I also did an interview with CKNW's excellent Lynda Steele, chatting with the good people of Vancouver, about the WE Charity closure.
Also in the Post was the sole column I intended to publish that day, before the WE story came along at the last possible moment. There's a pretty horrifying story coming out of the nation's capital, and the fact that it's occurring against the backdrop of debates all across North America about police accountability and reform can't be ignored. A constable on the Ottawa police force pleaded guilty in court to absolutely appalling conduct committed while off duty, including explicitly threatening to murder a man and also to kidnap his child unless the man paid off a debt he owed the officer. It's the kind of behaviour that would get you or I tossed into prison, and if we dared try it on a cop, well, prison would be a blessing. But the bad Ottawa cop — who has fully admitted his guilt — was given an absolute discharged by the courts and then the force meted out an internal sanction of ... a one-year demotion.Â
Oh, and he's a repeat offender, too.
As long as this man remains on patrol, with a pistol on his hip, the public can't have faith in the Ottawa police. I don't know how we can fix this problem within the system we've built. But we'd better figure it out.
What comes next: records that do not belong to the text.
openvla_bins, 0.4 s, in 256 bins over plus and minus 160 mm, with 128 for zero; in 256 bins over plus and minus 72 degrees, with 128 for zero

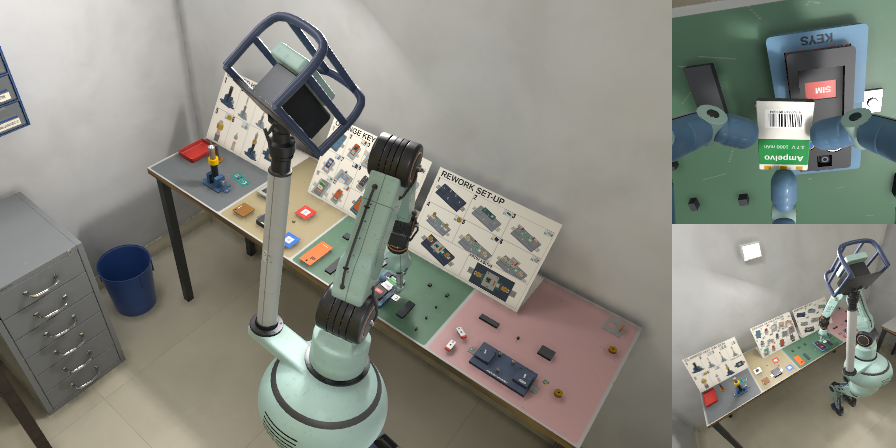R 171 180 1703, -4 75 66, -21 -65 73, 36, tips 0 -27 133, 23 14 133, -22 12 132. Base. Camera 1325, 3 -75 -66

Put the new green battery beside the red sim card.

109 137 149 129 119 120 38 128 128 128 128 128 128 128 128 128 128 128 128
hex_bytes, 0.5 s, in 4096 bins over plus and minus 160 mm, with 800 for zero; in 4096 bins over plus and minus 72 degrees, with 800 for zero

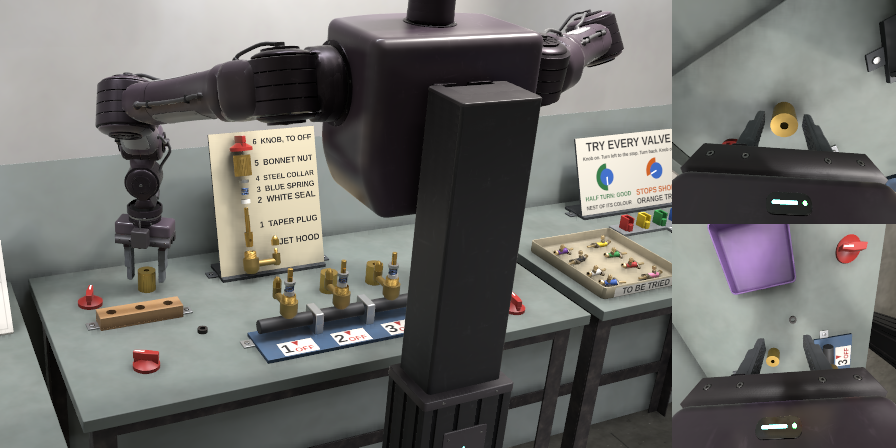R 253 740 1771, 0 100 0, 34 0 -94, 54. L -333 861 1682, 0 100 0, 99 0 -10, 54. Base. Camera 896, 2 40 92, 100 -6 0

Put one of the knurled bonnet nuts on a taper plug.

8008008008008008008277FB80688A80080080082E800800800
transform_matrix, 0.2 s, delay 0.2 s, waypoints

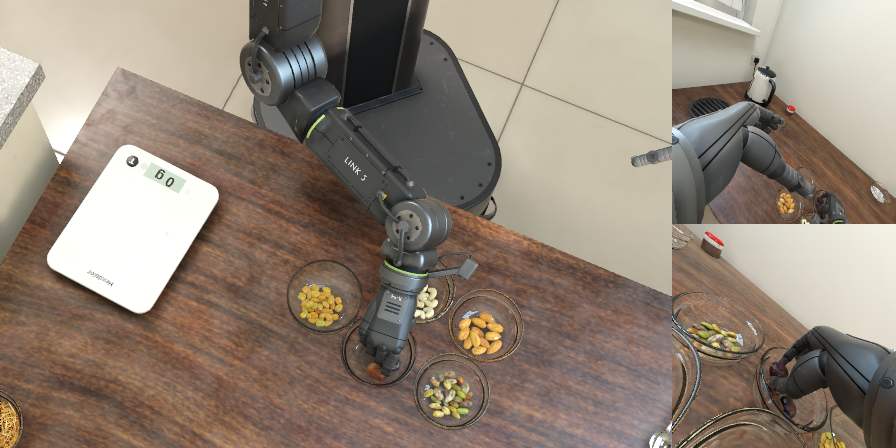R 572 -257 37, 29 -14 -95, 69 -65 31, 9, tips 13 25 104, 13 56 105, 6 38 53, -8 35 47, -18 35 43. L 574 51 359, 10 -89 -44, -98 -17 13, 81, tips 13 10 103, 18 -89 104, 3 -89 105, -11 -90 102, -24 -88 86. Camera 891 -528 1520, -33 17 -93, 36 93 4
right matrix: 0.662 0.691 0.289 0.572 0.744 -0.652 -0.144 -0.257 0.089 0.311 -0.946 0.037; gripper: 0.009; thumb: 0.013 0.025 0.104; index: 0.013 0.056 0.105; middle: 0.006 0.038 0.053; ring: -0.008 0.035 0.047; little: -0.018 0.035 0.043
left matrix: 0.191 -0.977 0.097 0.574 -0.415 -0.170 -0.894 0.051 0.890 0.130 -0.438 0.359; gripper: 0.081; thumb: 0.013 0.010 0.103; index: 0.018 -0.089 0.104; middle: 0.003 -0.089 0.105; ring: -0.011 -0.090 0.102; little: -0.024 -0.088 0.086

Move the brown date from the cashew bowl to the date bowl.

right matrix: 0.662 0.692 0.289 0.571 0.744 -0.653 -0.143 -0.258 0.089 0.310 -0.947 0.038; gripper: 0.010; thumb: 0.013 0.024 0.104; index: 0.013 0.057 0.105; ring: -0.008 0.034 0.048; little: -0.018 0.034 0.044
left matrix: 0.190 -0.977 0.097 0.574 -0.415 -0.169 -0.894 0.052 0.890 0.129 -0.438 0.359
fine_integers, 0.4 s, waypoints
At TVO.org, I wrote a column that's admittedly a placeholder. Ontario, right now, lives in a state of unknown. Our COVID-19 case numbers are moving fairly steadily in the wrong direction. It's very possible that this will not trigger a major surge in deaths, especially since we know better now the urgent need to protect our elderly, particularly the nursing and retirement homes. But these numbers are lagging indicators, as are hospitalizations and deaths. The cases we're seeing today reflect what was happening in mid-to-late August, and we haven't even opened the schools across all the province yet. This is creating not just a medical crisis and an economic crisis, I wrote, but also a crisis in our calendars. I know what I'm doing in three days. I'm reasonably confident with plans three weeks out from now. Three months? Nope. No clue. In the era of COVID, all plans are tentative.
As mentioned above, my Code 47 column about privilege got some attention beyond you fine folk right here. Jordan Heath-Rawlings of The Big Story podcast had me on for a good chat. He was pretty open about how my comments about people who identify as progressive having to maybe admit they're not, at least when it comes to their own family's wellbeing, struck a chord with him. If you have the time, it's worth a listen.
And last but not least, my only bit here exclusively at Code 47 this week — a nerdy historical musing about how far back in time you could do and still enjoy many of the little creature comforts we've come to take for granted in North America. Do you like toast? Well, good news. You’re clear back as far as the 1930s!